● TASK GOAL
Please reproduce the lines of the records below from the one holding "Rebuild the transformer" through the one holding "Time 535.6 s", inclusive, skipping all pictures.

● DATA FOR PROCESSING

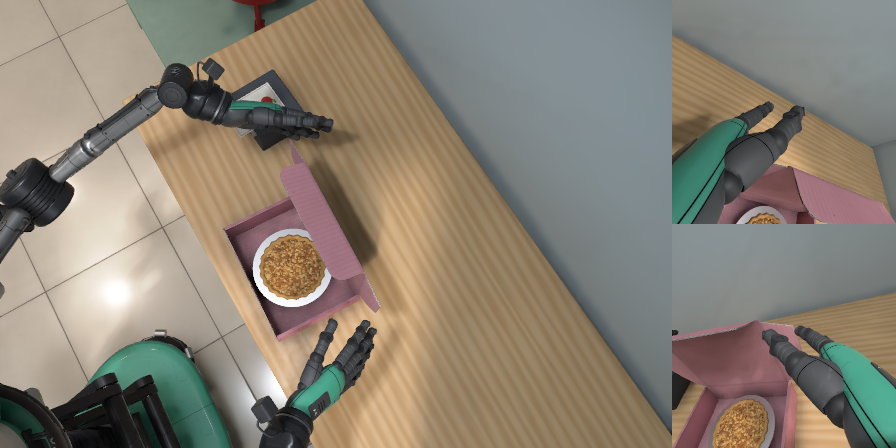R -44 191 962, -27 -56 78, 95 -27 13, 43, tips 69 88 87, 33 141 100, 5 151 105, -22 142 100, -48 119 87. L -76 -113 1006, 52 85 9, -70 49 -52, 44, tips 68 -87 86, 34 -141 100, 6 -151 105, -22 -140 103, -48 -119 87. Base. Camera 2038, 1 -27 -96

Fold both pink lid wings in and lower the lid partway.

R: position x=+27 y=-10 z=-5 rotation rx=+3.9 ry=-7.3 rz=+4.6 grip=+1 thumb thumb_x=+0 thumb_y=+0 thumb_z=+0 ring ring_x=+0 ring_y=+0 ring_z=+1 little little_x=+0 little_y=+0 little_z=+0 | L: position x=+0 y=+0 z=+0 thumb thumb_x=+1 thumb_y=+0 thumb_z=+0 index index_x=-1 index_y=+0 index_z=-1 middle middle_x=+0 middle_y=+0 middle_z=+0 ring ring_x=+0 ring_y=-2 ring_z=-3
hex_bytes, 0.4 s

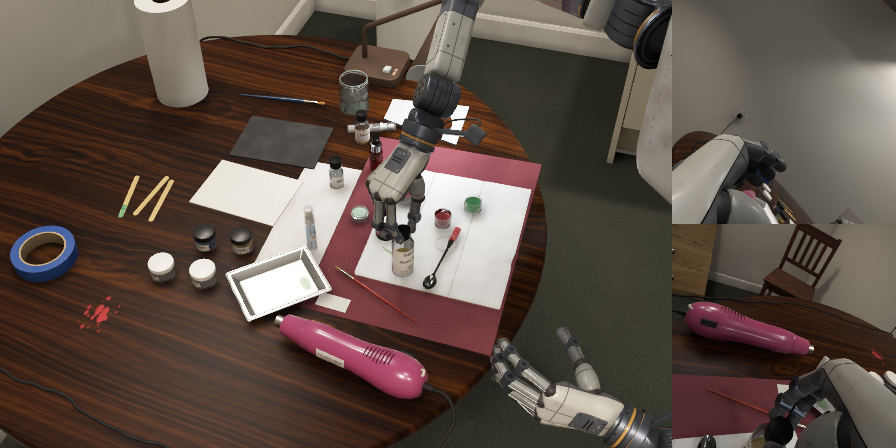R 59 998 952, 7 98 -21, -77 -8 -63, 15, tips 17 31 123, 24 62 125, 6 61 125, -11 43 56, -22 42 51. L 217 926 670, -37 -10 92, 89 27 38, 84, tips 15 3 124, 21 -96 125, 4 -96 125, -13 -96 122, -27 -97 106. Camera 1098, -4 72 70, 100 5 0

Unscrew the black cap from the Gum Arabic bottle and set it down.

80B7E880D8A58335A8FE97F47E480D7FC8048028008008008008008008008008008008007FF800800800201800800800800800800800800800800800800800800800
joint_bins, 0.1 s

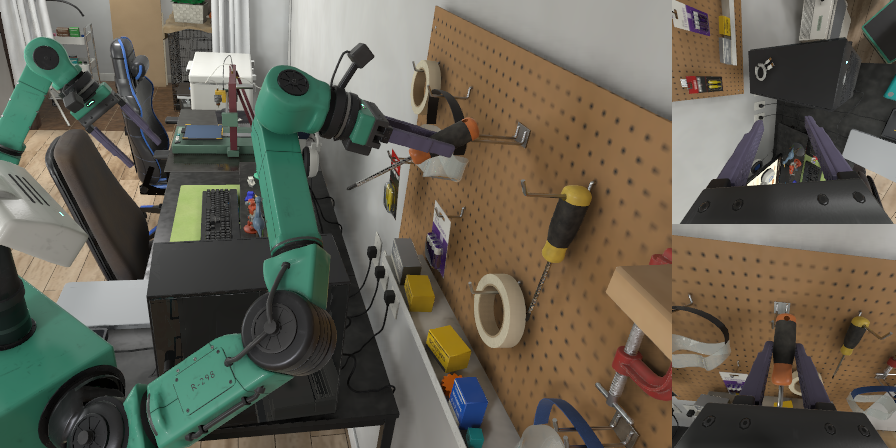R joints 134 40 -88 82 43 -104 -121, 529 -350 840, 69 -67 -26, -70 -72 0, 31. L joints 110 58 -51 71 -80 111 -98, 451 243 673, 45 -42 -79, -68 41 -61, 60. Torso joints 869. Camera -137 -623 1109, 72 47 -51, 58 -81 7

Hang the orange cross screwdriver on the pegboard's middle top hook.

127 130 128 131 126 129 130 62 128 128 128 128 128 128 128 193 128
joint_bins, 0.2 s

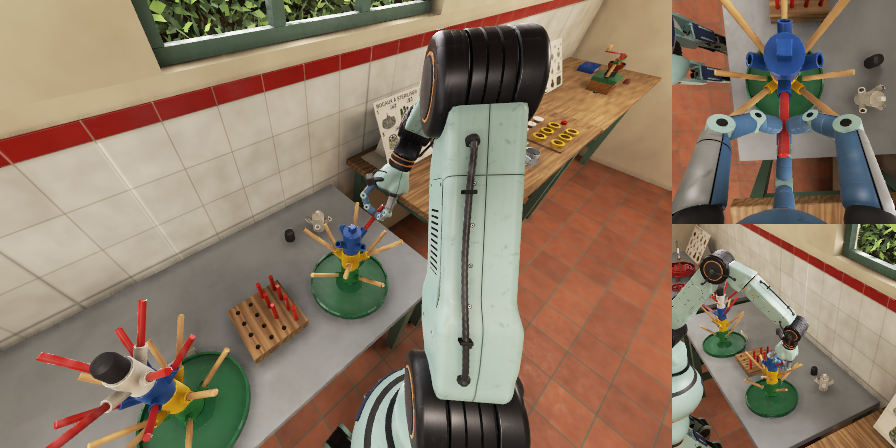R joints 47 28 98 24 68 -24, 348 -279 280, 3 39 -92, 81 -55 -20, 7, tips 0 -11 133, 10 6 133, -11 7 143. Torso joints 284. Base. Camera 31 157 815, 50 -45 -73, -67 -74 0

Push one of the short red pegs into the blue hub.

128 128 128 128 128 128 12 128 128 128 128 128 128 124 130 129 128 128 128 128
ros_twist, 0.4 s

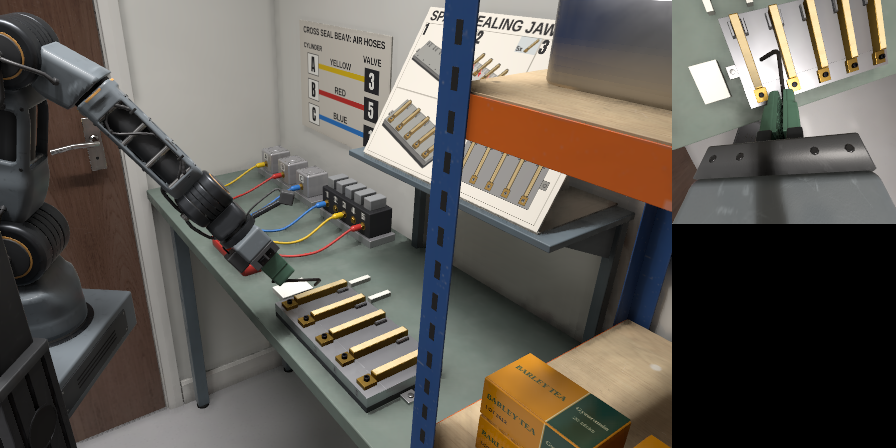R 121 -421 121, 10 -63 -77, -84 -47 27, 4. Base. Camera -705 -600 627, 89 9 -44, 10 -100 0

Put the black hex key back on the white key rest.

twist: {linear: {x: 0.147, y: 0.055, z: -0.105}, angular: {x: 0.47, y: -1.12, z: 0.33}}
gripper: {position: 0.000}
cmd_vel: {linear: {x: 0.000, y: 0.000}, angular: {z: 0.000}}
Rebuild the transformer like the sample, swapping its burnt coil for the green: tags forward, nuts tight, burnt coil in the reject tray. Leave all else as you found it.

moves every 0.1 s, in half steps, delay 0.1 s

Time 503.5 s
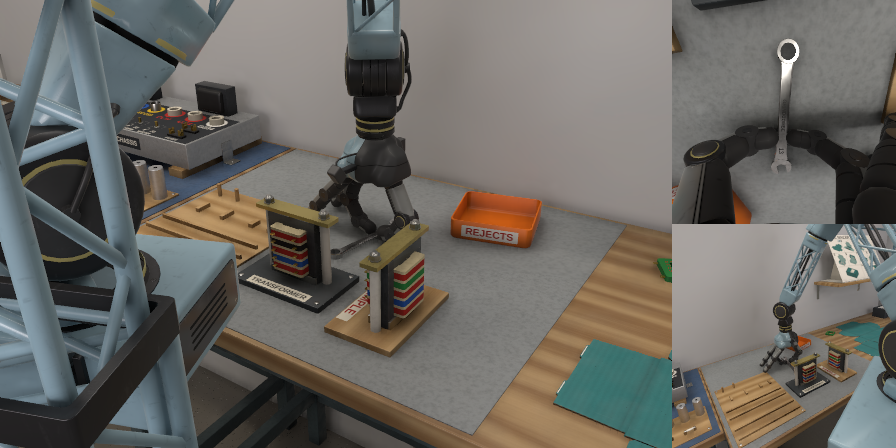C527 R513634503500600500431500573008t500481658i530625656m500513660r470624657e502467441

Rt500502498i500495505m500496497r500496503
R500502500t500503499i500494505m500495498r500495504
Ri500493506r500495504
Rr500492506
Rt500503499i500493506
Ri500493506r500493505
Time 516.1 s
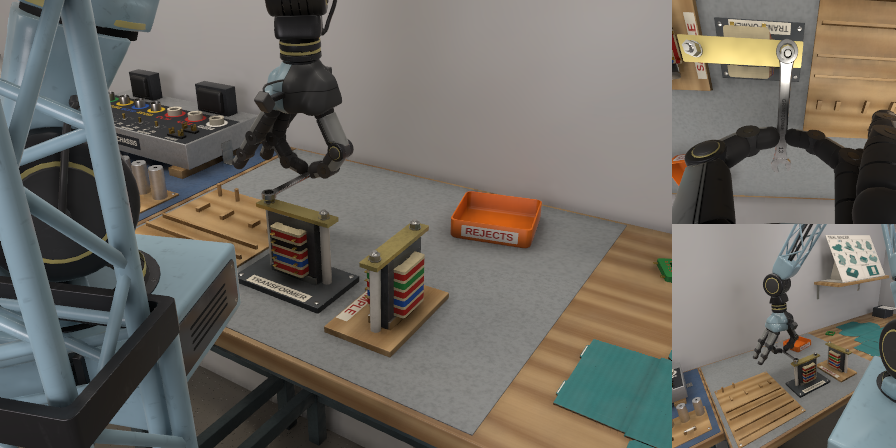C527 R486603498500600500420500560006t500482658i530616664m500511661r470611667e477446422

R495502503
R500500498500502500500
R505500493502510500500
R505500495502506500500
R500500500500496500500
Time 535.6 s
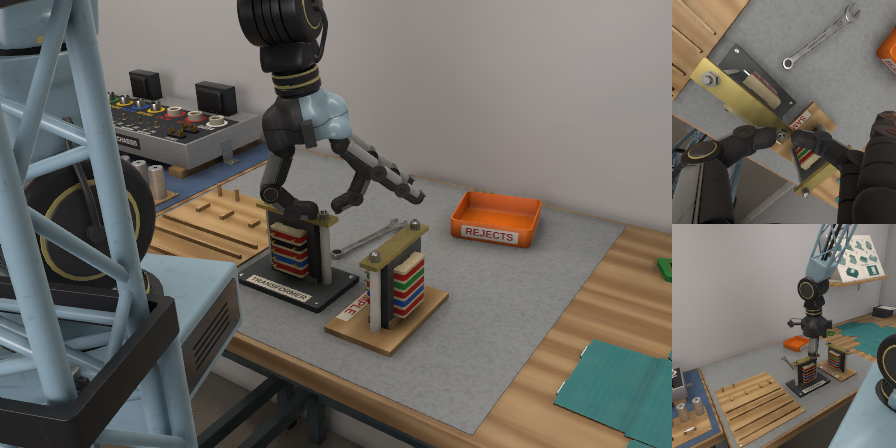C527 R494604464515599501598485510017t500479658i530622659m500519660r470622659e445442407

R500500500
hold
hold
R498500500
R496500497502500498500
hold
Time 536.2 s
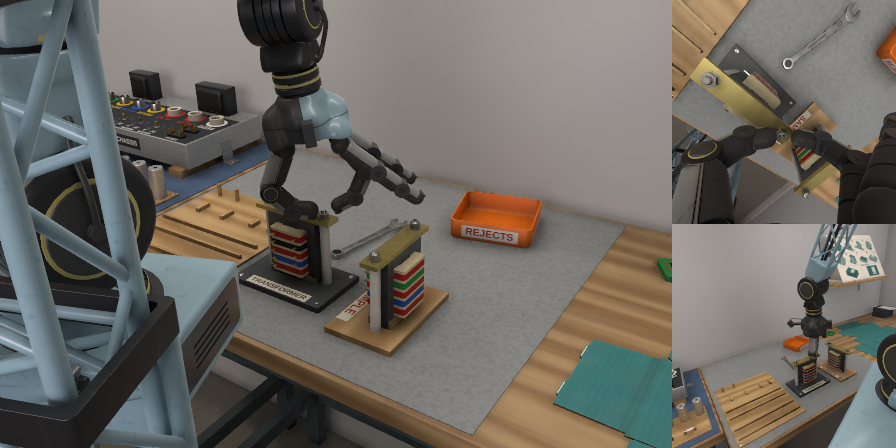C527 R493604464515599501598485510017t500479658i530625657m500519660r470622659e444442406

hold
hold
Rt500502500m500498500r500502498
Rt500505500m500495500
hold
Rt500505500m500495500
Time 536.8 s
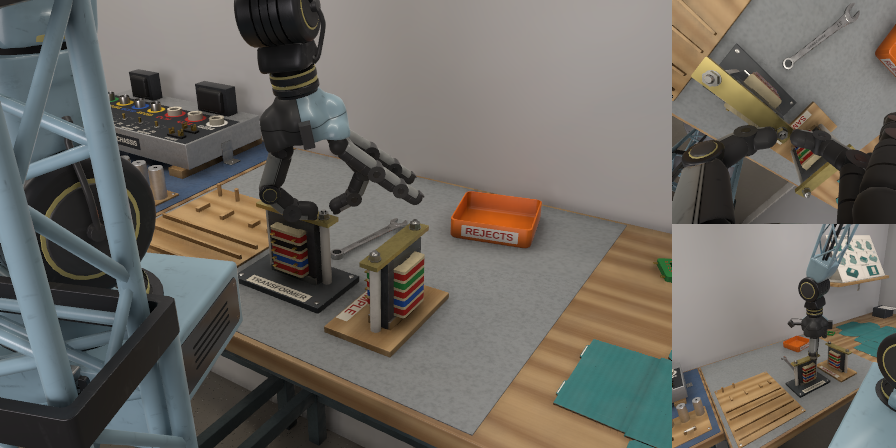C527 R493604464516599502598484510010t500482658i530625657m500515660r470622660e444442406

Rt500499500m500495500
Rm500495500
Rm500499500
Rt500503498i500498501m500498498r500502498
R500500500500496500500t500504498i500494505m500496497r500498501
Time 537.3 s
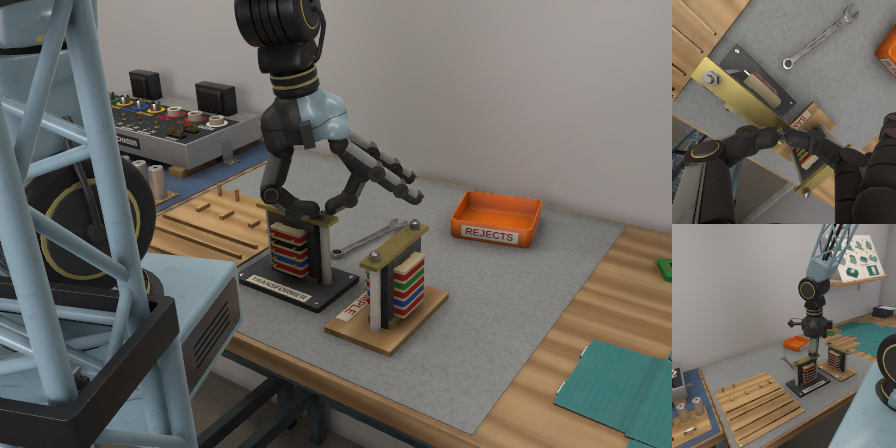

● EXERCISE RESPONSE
Rebuild the transformer like the sample, swapping its burnt coil for the green: tags forward, nuts tight, burnt coil in the reject tray. Leave all else as you found it.

moves every 0.1 s, in half steps, delay 0.1 s

Time 503.5 s
C527 R513634503500600500431500573008t500481658i530625656m500513660r470624657e502467441

Rt500502498i500495505m500496497r500496503
R500502500t500503499i500494505m500495498r500495504
Ri500493506r500495504
Rr500492506
Rt500503499i500493506
Ri500493506r500493505
Time 516.1 s
C527 R486603498500600500420500560006t500482658i530616664m500511661r470611667e477446422

R495502503
R500500498500502500500
R505500493502510500500
R505500495502506500500
R500500500500496500500
Time 535.6 s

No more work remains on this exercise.